Pippin thus concludes with a spirited defense of the “naïve reading” that no one has, in fact, attacked: “If being happy to remain engrossed in the richness of such interpretive possibilities is ‘naïve,’ then so be it.” The scare quotes around “naïve” sound a strange note: for Pippin is the one who, earlier in the essay, coined the phrase (“Call this a plea for a place for ‘naïve reading’ . . . an appreciation and discussion not mediated by a theoretical research question recognizable as such by the modern academy”). The defensiveness of that gesture sends shock waves throughout the essay.

I don’t know a thing about Pippin’s political affiliations, if any. (In fact I know little about him in general, except for this essay and two top-ten movie lists he published in the UofC magazine.)
But I’m suspicious of your trying to impute some sort of Tea Party connection. That seems off the mark and unnecessary. I’m guessing that someone who’s spent his career dissecting German idealism, a ridiculously difficult body of thought to grapple with, would have much sympathy with a self-consciously anti-intellectual movement.
And indeed, I just looked at his list of publications and found this:
http://voices.washingtonpost.com/political-bookworm/2010/06/tea_party_as_western_movie.html
He compares the tea party image of America to the mythology presented in Westerns and writes:
“But one way of saying what is misguided and dangerous about such a mythic self-image (the “real” America) is that this is all a facile, even a puerile understanding of these films (and so a facile understanding of what the United States faces as the problem of its union).”
Not exactly Christine O’Donnell.
I wouldn’t want you or anyone to take that one parenthetical aside more seriously than it was meant. And I don’t want to conflate “literary” with “real” politics: one can be a political liberal and a hermeneutical conservative: I know lots of ‘em. I think Pippin’s literary politics are retrograde, clearly; the Tea Party structural analogy was meant to underscore that, and nothing more. I don’t suspect he can see Russia from his house.
Well, I’m glad to hear that! I guess the remark sounded more serious to me than you intended it to. I’m not carrying any water for Pippin, just don’t want the brush to get too wide, if you know what I mean.
From my house, I can see the parking area in front of my house. Quite a view it is, too.

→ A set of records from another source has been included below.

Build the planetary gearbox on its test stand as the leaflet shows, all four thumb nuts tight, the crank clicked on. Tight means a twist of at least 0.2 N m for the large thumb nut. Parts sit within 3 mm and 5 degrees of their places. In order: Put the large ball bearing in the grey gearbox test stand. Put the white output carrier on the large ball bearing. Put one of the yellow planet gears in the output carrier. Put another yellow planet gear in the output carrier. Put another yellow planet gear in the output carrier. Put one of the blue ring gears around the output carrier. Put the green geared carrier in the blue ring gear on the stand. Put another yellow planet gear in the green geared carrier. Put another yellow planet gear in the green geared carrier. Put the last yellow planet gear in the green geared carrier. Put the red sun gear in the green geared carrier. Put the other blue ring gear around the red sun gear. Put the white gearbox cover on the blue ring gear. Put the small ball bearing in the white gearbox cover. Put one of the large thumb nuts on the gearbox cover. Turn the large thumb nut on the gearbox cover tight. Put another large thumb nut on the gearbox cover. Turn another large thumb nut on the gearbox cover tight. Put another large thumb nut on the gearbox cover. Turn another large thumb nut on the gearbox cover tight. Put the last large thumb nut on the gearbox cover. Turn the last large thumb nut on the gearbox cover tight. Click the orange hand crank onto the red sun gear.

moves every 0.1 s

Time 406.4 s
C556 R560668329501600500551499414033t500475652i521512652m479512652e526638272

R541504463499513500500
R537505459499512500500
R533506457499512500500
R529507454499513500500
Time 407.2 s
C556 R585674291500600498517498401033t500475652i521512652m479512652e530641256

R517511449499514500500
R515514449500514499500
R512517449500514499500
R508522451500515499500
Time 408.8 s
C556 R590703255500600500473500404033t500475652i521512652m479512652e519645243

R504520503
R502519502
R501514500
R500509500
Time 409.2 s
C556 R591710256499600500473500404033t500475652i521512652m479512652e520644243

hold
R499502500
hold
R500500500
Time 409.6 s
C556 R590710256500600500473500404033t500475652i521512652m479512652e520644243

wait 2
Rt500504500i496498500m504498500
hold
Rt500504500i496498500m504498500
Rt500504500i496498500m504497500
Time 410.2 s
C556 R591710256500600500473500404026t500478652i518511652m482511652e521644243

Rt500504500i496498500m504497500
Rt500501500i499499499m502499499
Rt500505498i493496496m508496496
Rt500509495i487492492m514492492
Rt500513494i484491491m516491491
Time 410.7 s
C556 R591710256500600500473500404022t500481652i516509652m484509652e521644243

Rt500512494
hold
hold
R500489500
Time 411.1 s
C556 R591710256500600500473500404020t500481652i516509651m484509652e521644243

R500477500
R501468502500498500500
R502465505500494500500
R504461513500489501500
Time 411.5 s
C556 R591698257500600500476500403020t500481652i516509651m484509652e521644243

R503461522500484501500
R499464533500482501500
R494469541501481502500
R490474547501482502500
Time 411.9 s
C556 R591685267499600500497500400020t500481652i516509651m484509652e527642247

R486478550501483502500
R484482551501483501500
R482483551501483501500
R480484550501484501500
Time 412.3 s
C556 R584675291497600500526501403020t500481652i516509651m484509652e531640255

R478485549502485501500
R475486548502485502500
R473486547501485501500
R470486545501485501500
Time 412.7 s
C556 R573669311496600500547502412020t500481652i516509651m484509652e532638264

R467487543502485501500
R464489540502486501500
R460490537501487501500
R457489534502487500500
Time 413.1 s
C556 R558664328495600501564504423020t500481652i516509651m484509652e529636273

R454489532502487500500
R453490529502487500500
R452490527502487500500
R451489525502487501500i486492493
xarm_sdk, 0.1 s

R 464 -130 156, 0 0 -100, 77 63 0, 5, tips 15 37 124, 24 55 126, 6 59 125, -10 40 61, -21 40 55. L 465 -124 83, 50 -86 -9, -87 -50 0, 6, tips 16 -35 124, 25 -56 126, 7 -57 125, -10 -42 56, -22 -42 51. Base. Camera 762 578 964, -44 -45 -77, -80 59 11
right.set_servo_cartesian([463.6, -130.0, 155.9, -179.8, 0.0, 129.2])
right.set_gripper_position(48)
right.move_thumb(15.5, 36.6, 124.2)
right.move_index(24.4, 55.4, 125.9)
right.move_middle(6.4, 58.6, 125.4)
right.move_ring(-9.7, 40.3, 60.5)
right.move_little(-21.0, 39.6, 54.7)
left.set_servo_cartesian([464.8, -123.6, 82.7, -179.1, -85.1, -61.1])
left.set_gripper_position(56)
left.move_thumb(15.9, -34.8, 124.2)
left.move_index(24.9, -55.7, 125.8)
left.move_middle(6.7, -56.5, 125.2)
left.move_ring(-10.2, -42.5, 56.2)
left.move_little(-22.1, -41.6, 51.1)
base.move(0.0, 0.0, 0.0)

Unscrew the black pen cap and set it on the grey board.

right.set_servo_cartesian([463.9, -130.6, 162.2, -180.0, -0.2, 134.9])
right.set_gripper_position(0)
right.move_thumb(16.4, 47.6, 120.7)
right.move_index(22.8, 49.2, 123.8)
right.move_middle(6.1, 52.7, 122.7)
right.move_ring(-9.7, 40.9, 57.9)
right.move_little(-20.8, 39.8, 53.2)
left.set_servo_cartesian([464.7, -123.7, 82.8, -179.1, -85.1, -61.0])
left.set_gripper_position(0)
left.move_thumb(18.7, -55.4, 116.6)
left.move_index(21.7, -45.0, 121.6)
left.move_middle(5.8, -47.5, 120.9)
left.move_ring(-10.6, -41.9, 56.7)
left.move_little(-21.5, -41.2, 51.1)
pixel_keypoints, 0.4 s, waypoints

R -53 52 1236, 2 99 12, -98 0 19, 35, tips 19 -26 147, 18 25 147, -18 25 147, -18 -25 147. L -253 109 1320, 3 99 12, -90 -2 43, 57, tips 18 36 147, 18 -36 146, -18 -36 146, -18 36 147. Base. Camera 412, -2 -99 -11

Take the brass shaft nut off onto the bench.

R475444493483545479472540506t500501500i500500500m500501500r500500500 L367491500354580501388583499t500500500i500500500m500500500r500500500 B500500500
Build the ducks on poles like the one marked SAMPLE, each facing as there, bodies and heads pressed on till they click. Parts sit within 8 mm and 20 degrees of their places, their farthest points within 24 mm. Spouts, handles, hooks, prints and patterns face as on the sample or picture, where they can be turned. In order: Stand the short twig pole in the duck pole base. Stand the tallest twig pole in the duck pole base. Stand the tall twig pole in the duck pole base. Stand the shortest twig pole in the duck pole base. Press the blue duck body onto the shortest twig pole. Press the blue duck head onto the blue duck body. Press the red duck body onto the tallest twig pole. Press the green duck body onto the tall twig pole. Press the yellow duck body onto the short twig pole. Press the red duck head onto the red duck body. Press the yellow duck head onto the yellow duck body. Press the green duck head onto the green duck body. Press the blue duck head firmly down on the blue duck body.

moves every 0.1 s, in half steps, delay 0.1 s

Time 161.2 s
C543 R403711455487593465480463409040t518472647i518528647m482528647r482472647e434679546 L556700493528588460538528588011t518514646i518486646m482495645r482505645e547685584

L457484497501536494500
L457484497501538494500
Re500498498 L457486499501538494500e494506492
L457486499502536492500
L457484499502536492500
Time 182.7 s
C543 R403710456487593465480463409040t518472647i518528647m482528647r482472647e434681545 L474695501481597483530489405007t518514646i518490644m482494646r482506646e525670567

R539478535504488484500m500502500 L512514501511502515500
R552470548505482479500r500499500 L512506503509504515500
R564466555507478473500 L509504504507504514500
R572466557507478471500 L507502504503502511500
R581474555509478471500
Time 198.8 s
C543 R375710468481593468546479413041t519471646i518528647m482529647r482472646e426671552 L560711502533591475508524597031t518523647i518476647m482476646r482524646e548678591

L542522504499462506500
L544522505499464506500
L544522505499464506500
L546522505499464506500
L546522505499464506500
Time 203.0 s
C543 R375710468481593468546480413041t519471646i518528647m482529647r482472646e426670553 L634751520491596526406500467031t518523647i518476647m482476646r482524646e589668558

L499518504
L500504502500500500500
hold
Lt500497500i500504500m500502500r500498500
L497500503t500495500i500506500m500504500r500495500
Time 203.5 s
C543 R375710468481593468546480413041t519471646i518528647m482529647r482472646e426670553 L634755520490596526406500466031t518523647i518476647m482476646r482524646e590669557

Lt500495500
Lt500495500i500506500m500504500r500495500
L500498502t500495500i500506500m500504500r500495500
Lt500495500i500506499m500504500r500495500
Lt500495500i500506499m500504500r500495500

I agree that the Tea Party allusion was dubious and unnecessary. But then I’m sure you knew I would. (call it Quixotic if you will, but my ultimate goal is to cure Kevin of his unfortunate anti-conservative literary Tourette’s.)
Checked out the WaPo link Ken A. was kind enough to provide, but finished the piece quite certain Pippin hadn’t made his larger point. When he states broadly and pessimistically that:
“..,the first founding essentially failed. The great experiment didn’t work;” and maintains the Tea Party ethos is against the “transition from a state of lawlessness, ruthless self-interest, and terrifying uncertainty, the “state of nature,” to a political order, the rule of law and the surrender of one’s right to decide everything in one’s own case.” he risks being accused of the same “facile, even puerile” understanding of history and politics that he sees and decries in the Palin/TP crowd.
Whatever one thinks of it as an organization, the Tea Party’s foundational principles are not incongruent with political order and the rule of law. Nor is it promoting a retrograde anti-democratic agenda. To suggest otherwise will not place you in the same intellectual company as Christine O’Donnell – in fact, it may not take you much higher than the level of an Alvin Greene.